The powerful warheads exploded in red and orange balls of flame all around Amiasha’s shell like a wreath of furious roses. When their fires subsided, they revealed discs of quicksilver on Amiasha’s hull, shields controlled by the city’s Sey Chen residents which protected the animal underneath.
The Arkangel Compact’s official response was already in the air. Thousands of Heirath Yuon Kwon with human pilots streamed out into the rising blizzard, while Fleet gunships began to hunt through the skies in a feeding frenzy.
When the two fronts met, flashes of light and bright streamers criss-crossed in a circle around Amiasha like the climax of a mad fireworks show that simply didn’t know when to quit. The crackle was of endless nearby thunder, which slapped the ground and echoed back up into the air.
Alex Faulkland stood atop his personal command cruiser, the Phoenix, which was parked on the ground beside Legacy. He wanted to see the hell that was coming with his own two eyes, in those last minutes before they got out of Dodge once and for all.
It was a massacre up there; Fleet and Arkangel ships were pushing the Union fighters back at a steady pace, but Alex knew not to get his hopes up. This was just the snack plate, and the entree was still on its way.
He was just about to turn and head in when he noticed a humming darkness that caused the roiling clouds to twist, bulge, and finally peel away. It was some kind of ship less than a kilometer long and shaped like a tigershark, which brought an even colder and more vicious wind with it.
Alex headed for the lift as an identical ship descended beside the first, and something told him that his fancy, two-hundred meter bird of war wasn’t going to be enough.
He stepped on a circular platform, and it dropped him down into the Phoenix’s small nerve center. His chair was located centrally, angled so that it was always leaning a little forward; he hated a chair that was too welcoming.
The cabin was the size of a two-car garage, but with a roughly triangular layout. Smooth panels lined the walls, displaying different views of the battle going on all around.
“Let’s get in the air, people. Batteries hot. Be ready for a bumpy ride.”

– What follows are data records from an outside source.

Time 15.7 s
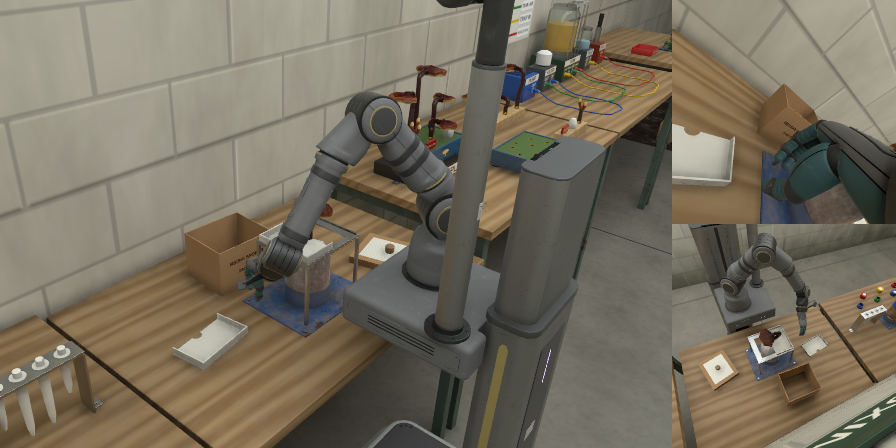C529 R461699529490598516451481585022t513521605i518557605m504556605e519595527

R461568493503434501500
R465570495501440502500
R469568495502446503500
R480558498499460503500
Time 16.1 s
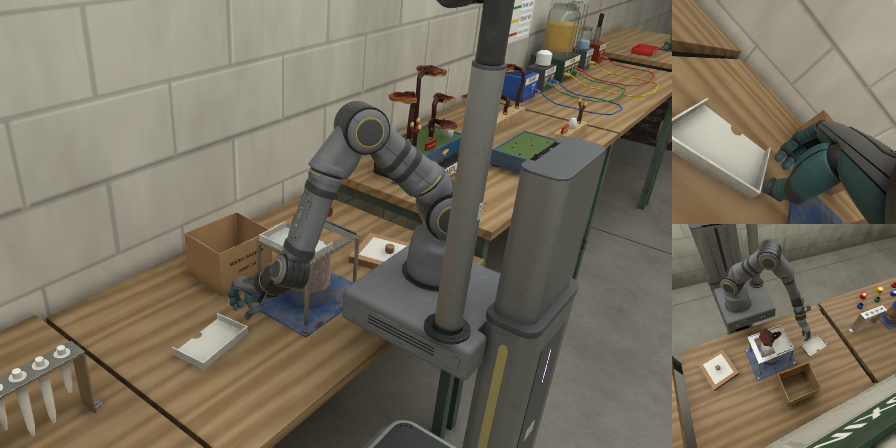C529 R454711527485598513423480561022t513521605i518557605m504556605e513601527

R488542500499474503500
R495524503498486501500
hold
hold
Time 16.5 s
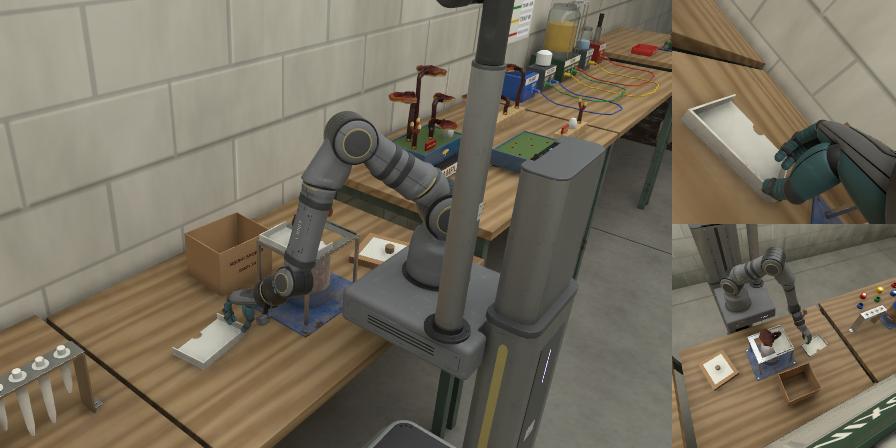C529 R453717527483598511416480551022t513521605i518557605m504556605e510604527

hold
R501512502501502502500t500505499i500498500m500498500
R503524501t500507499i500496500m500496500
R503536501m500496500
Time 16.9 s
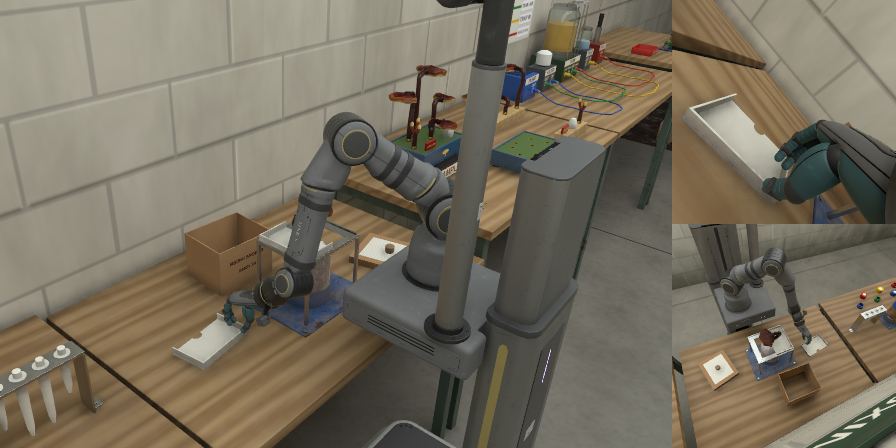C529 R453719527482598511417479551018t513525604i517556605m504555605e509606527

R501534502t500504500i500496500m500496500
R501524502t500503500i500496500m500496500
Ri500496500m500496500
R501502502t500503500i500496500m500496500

Alex slipped into the chair and tapped at his console, bringing up graphs that broke down the action. Bars flickered with estimates of units lost on both sides, while a heatmap display indicated where those losses were occurring.
The realization that he was looking at the statistical side of death made him feel briefly ill, so he popped another antacid in his mouth and began chewing it slowly. Meanwhile, the Phoenix hopped off the ground and was airborn.
The screens that ringed the bridge all switched to glass mode, and Alex stared through the driving snow at the twin battleships. His little convoy was going to need every edge it could get and probably more. He recalled that there was one potential edge he’d been ignoring, and he genuinely hated himself for waiting until the worst possible time to finally consider it. But it’d just been that unthinkable, right up until his last remaining option was to be eaten alive by space cannibals.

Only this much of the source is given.